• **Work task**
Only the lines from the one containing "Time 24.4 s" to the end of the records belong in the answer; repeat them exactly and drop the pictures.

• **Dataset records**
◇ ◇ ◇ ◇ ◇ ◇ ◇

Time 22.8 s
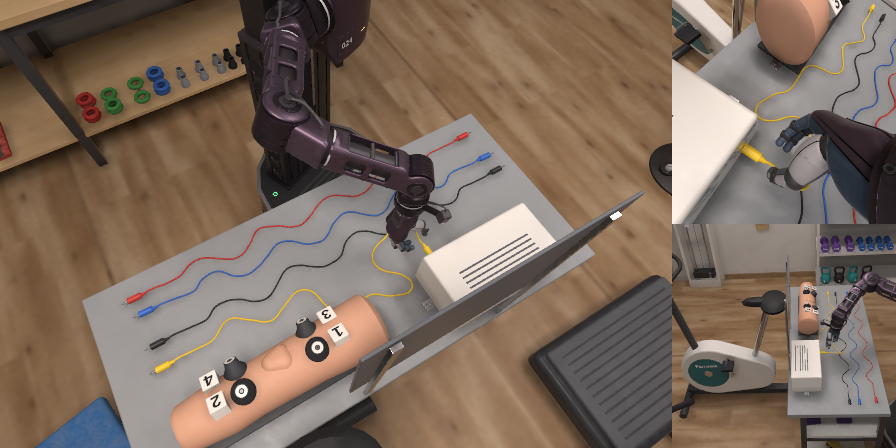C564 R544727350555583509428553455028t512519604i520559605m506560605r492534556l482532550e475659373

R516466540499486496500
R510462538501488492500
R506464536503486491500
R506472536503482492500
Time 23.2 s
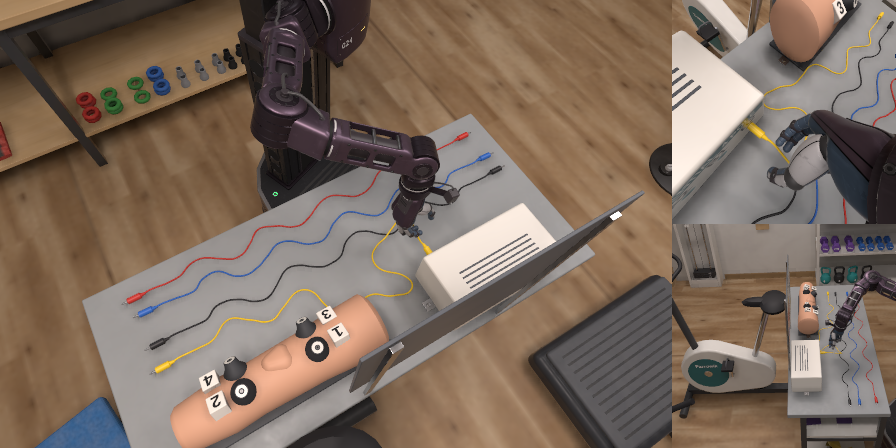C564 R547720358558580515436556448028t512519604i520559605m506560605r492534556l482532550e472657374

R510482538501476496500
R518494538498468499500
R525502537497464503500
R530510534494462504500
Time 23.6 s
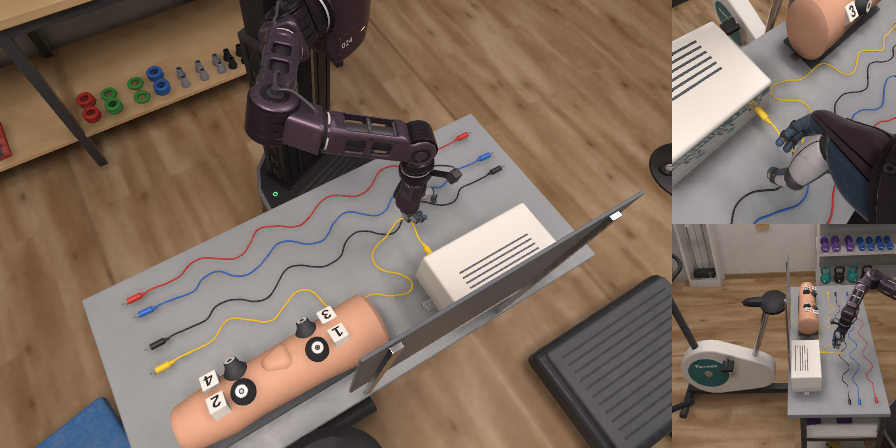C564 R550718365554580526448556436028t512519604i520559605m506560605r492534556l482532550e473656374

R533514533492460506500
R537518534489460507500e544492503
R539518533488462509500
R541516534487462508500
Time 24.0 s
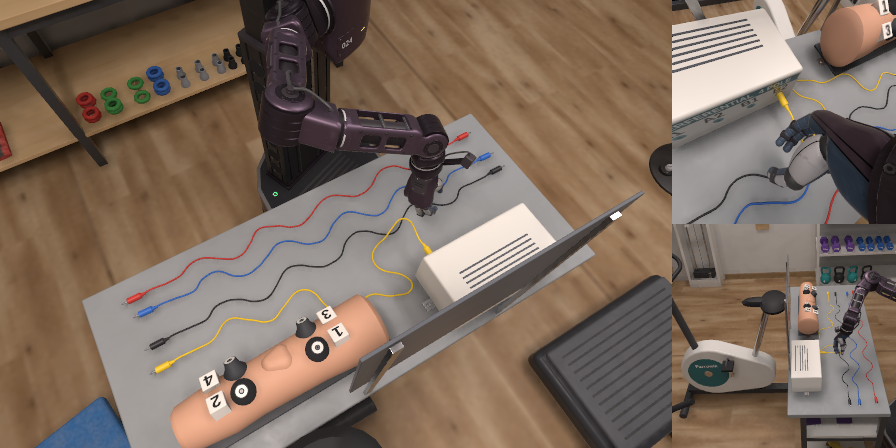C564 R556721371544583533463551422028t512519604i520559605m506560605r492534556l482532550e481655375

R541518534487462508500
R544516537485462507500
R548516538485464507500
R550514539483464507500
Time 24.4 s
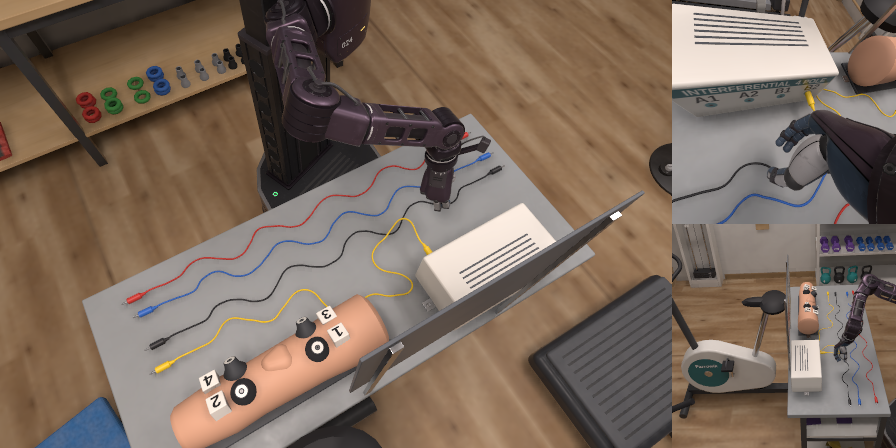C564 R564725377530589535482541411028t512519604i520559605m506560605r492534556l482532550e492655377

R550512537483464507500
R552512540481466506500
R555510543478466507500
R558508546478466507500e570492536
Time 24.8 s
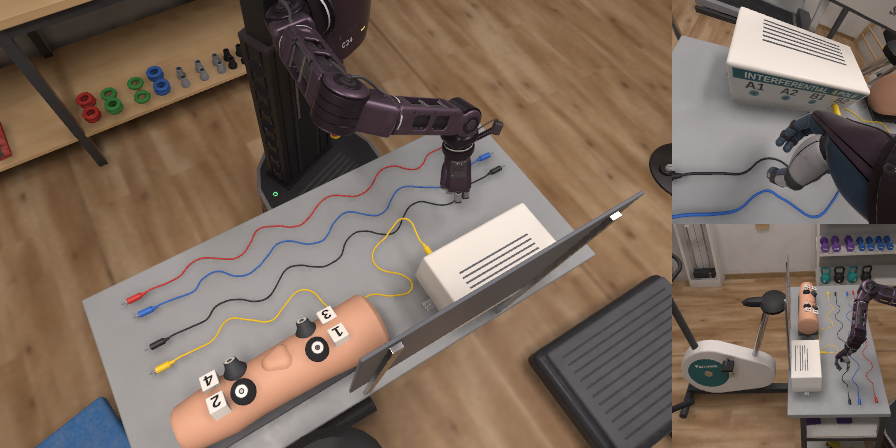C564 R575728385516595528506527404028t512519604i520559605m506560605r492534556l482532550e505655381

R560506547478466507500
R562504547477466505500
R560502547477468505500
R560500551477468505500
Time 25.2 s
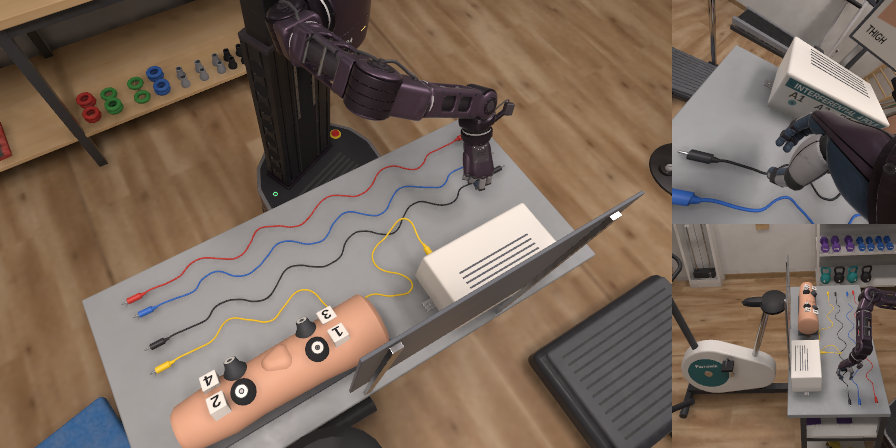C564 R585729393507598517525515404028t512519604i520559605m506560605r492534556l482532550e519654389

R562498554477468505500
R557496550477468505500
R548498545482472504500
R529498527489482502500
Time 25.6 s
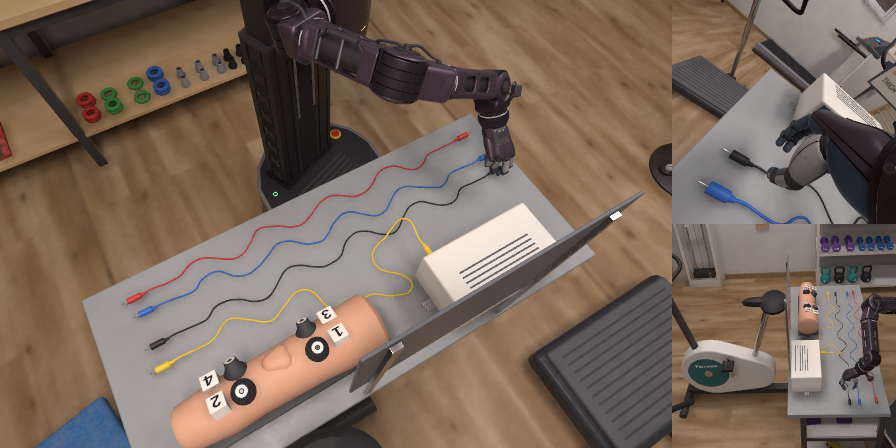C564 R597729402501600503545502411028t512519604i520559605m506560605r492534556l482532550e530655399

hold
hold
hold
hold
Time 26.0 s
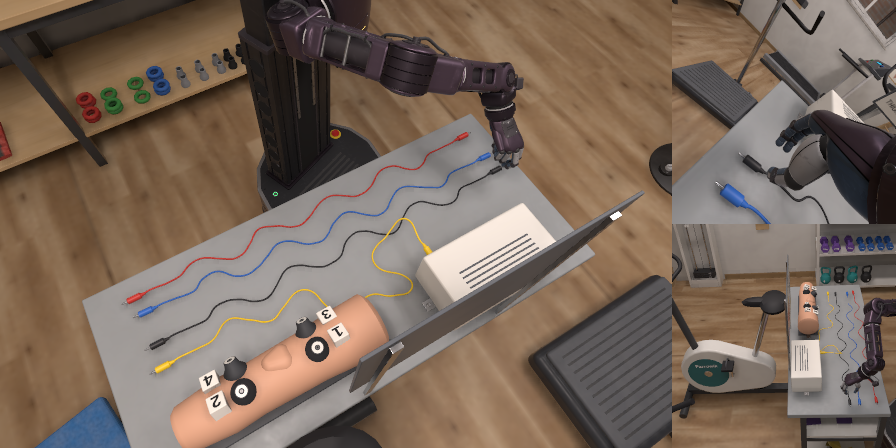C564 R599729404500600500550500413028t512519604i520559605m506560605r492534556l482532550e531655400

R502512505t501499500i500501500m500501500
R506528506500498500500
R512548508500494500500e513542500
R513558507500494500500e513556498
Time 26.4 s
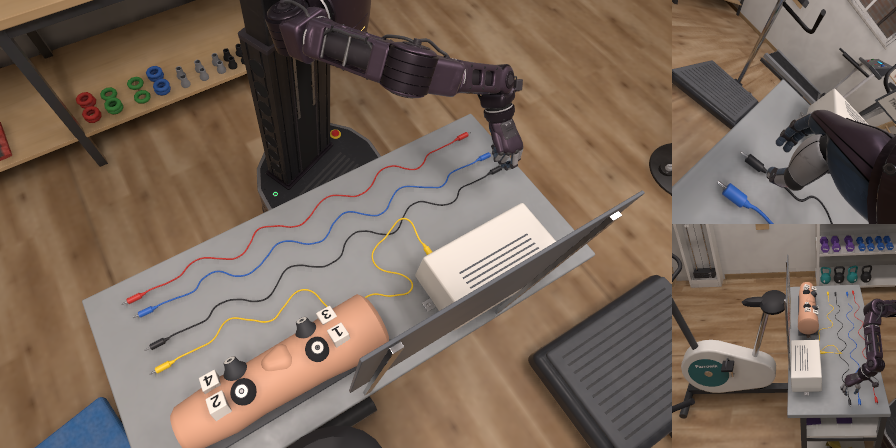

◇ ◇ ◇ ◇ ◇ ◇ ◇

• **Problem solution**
Time 24.4 s
C564 R564725377530589535482541411028t512519604i520559605m506560605r492534556l482532550e492655377

R550512537483464507500
R552512540481466506500
R555510543478466507500
R558508546478466507500e570492536
Time 24.8 s
C564 R575728385516595528506527404028t512519604i520559605m506560605r492534556l482532550e505655381

R560506547478466507500
R562504547477466505500
R560502547477468505500
R560500551477468505500
Time 25.2 s
C564 R585729393507598517525515404028t512519604i520559605m506560605r492534556l482532550e519654389

R562498554477468505500
R557496550477468505500
R548498545482472504500
R529498527489482502500
Time 25.6 s
C564 R597729402501600503545502411028t512519604i520559605m506560605r492534556l482532550e530655399

hold
hold
hold
hold
Time 26.0 s
C564 R599729404500600500550500413028t512519604i520559605m506560605r492534556l482532550e531655400

R502512505t501499500i500501500m500501500
R506528506500498500500
R512548508500494500500e513542500
R513558507500494500500e513556498
Time 26.4 s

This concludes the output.